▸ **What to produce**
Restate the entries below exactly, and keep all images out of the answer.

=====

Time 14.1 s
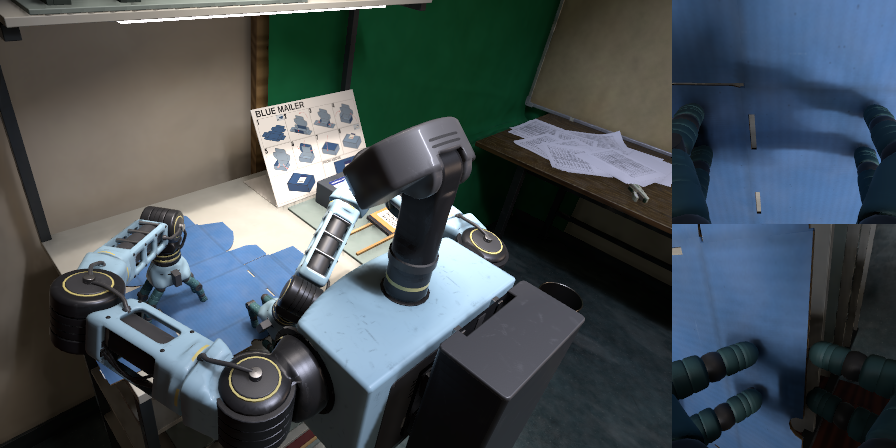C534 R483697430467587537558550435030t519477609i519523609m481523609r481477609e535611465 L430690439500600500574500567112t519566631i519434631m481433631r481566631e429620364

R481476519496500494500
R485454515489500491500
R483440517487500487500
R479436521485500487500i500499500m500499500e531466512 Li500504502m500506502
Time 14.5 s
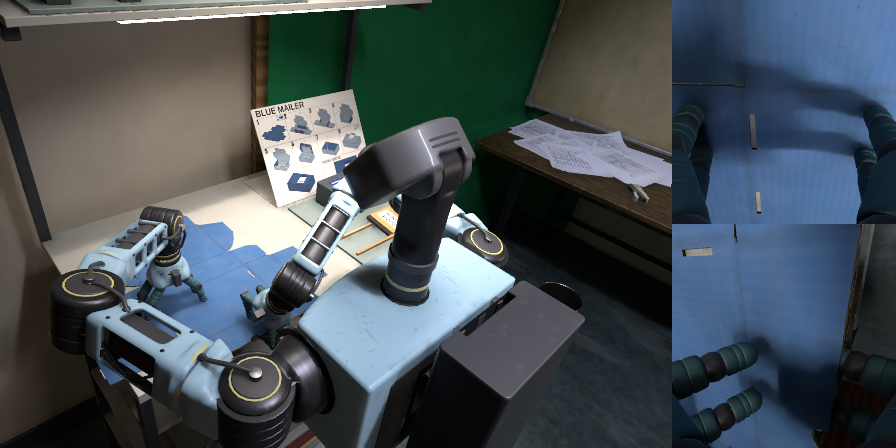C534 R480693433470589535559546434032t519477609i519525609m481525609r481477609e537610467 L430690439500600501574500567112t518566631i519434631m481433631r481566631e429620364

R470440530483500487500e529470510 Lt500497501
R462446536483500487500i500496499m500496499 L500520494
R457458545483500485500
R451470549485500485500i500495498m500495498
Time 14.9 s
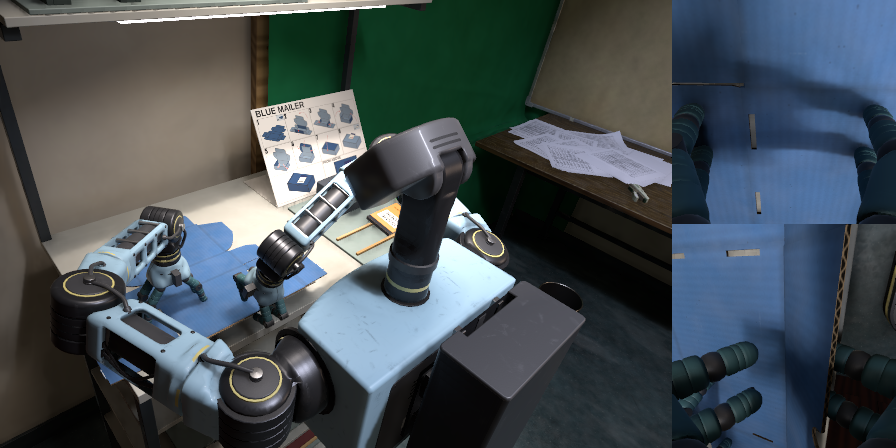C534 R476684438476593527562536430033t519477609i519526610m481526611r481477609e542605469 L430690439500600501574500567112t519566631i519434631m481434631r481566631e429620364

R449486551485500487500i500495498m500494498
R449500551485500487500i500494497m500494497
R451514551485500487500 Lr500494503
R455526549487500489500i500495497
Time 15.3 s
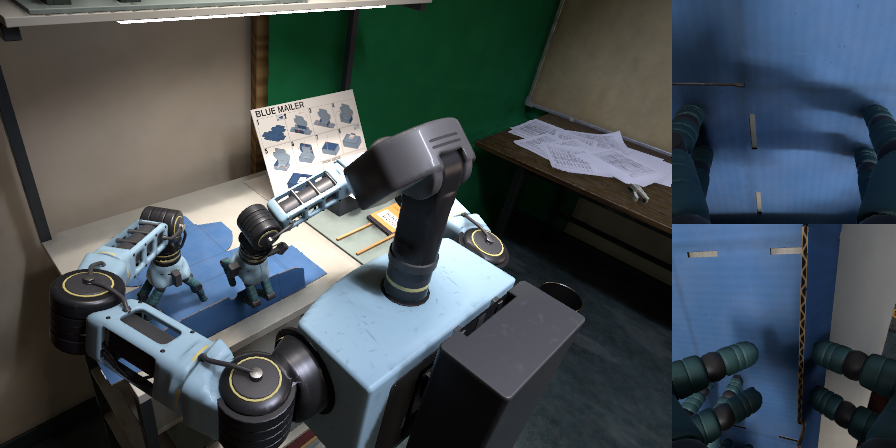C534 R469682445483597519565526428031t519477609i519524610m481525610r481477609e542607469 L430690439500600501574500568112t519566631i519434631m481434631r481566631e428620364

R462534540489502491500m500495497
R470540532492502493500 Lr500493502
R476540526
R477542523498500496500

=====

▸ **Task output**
Time 14.1 s
C534 R483697430467587537558550435030t519477609i519523609m481523609r481477609e535611465 L430690439500600500574500567112t519566631i519434631m481433631r481566631e429620364

R481476519496500494500
R485454515489500491500
R483440517487500487500
R479436521485500487500i500499500m500499500e531466512 Li500504502m500506502
Time 14.5 s
C534 R480693433470589535559546434032t519477609i519525609m481525609r481477609e537610467 L430690439500600501574500567112t518566631i519434631m481433631r481566631e429620364

R470440530483500487500e529470510 Lt500497501
R462446536483500487500i500496499m500496499 L500520494
R457458545483500485500
R451470549485500485500i500495498m500495498
Time 14.9 s
C534 R476684438476593527562536430033t519477609i519526610m481526611r481477609e542605469 L430690439500600501574500567112t519566631i519434631m481434631r481566631e429620364

R449486551485500487500i500495498m500494498
R449500551485500487500i500494497m500494497
R451514551485500487500 Lr500494503
R455526549487500489500i500495497
Time 15.3 s
C534 R469682445483597519565526428031t519477609i519524610m481525610r481477609e542607469 L430690439500600501574500568112t519566631i519434631m481434631r481566631e428620364

R462534540489502491500m500495497
R470540532492502493500 Lr500493502
R476540526
R477542523498500496500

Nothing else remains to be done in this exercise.